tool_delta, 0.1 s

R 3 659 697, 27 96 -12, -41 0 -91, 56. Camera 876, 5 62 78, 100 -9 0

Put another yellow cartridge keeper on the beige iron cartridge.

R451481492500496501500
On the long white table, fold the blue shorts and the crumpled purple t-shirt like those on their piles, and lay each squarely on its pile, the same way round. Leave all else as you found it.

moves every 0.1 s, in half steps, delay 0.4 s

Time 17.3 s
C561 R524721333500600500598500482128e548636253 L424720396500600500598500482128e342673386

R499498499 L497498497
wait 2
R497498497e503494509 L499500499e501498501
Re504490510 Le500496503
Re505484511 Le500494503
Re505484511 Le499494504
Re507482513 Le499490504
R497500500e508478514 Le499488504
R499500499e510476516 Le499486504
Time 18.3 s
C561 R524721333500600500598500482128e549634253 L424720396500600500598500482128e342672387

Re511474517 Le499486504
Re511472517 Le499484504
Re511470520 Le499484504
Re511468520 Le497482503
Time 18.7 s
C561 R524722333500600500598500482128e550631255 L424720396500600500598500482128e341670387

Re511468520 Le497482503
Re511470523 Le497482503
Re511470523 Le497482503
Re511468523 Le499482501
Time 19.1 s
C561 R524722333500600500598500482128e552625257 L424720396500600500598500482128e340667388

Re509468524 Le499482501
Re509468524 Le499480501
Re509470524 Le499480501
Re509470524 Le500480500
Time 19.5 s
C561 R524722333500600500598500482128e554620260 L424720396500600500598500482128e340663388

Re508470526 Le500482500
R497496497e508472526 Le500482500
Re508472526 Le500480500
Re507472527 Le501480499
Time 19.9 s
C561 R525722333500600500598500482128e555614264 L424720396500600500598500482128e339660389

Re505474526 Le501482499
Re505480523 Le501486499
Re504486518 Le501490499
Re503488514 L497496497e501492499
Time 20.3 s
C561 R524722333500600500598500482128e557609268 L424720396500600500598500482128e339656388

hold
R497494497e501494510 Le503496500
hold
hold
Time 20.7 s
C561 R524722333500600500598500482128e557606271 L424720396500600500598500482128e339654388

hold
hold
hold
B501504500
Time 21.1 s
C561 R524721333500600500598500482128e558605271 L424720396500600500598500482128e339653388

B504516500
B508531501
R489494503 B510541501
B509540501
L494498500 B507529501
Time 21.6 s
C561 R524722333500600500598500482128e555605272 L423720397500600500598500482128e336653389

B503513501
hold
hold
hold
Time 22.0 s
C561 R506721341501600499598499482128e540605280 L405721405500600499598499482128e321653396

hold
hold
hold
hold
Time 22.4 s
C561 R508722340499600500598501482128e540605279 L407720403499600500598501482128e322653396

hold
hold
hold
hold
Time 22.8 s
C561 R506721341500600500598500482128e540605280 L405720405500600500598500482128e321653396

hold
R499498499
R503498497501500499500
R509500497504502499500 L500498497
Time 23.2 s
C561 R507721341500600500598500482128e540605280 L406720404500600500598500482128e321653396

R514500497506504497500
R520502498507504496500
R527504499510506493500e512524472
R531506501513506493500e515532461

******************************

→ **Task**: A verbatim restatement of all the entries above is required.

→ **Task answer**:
tool_delta, 0.1 s

R 3 659 697, 27 96 -12, -41 0 -91, 56. Camera 876, 5 62 78, 100 -9 0

Put another yellow cartridge keeper on the beige iron cartridge.

R451481492500496501500
On the long white table, fold the blue shorts and the crumpled purple t-shirt like those on their piles, and lay each squarely on its pile, the same way round. Leave all else as you found it.

moves every 0.1 s, in half steps, delay 0.4 s

Time 17.3 s
C561 R524721333500600500598500482128e548636253 L424720396500600500598500482128e342673386

R499498499 L497498497
wait 2
R497498497e503494509 L499500499e501498501
Re504490510 Le500496503
Re505484511 Le500494503
Re505484511 Le499494504
Re507482513 Le499490504
R497500500e508478514 Le499488504
R499500499e510476516 Le499486504
Time 18.3 s
C561 R524721333500600500598500482128e549634253 L424720396500600500598500482128e342672387

Re511474517 Le499486504
Re511472517 Le499484504
Re511470520 Le499484504
Re511468520 Le497482503
Time 18.7 s
C561 R524722333500600500598500482128e550631255 L424720396500600500598500482128e341670387

Re511468520 Le497482503
Re511470523 Le497482503
Re511470523 Le497482503
Re511468523 Le499482501
Time 19.1 s
C561 R524722333500600500598500482128e552625257 L424720396500600500598500482128e340667388

Re509468524 Le499482501
Re509468524 Le499480501
Re509470524 Le499480501
Re509470524 Le500480500
Time 19.5 s
C561 R524722333500600500598500482128e554620260 L424720396500600500598500482128e340663388

Re508470526 Le500482500
R497496497e508472526 Le500482500
Re508472526 Le500480500
Re507472527 Le501480499
Time 19.9 s
C561 R525722333500600500598500482128e555614264 L424720396500600500598500482128e339660389

Re505474526 Le501482499
Re505480523 Le501486499
Re504486518 Le501490499
Re503488514 L497496497e501492499
Time 20.3 s
C561 R524722333500600500598500482128e557609268 L424720396500600500598500482128e339656388

hold
R497494497e501494510 Le503496500
hold
hold
Time 20.7 s
C561 R524722333500600500598500482128e557606271 L424720396500600500598500482128e339654388

hold
hold
hold
B501504500
Time 21.1 s
C561 R524721333500600500598500482128e558605271 L424720396500600500598500482128e339653388

B504516500
B508531501
R489494503 B510541501
B509540501
L494498500 B507529501
Time 21.6 s
C561 R524722333500600500598500482128e555605272 L423720397500600500598500482128e336653389

B503513501
hold
hold
hold
Time 22.0 s
C561 R506721341501600499598499482128e540605280 L405721405500600499598499482128e321653396

hold
hold
hold
hold
Time 22.4 s
C561 R508722340499600500598501482128e540605279 L407720403499600500598501482128e322653396

hold
hold
hold
hold
Time 22.8 s
C561 R506721341500600500598500482128e540605280 L405720405500600500598500482128e321653396

hold
R499498499
R503498497501500499500
R509500497504502499500 L500498497
Time 23.2 s
C561 R507721341500600500598500482128e540605280 L406720404500600500598500482128e321653396

R514500497506504497500
R520502498507504496500
R527504499510506493500e512524472
R531506501513506493500e515532461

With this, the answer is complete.